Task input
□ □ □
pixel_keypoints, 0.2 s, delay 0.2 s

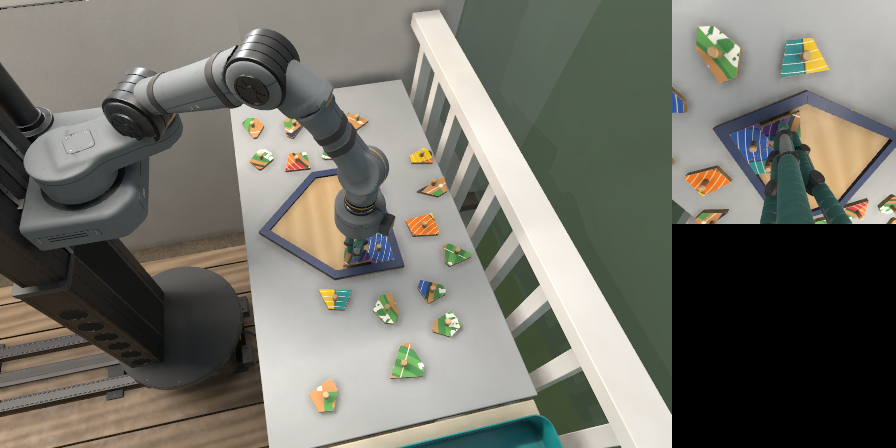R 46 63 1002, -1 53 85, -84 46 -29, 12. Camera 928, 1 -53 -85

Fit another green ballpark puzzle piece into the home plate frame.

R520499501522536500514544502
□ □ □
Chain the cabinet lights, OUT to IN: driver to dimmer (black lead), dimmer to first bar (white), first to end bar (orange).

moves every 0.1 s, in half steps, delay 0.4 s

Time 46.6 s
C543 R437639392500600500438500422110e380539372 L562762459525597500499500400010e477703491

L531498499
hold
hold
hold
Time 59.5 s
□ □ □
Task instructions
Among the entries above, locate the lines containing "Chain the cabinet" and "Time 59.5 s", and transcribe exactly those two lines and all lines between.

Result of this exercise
Chain the cabinet lights, OUT to IN: driver to dimmer (black lead), dimmer to first bar (white), first to end bar (orange).

moves every 0.1 s, in half steps, delay 0.4 s

Time 46.6 s
C543 R437639392500600500438500422110e380539372 L562762459525597500499500400010e477703491

L531498499
hold
hold
hold
Time 59.5 s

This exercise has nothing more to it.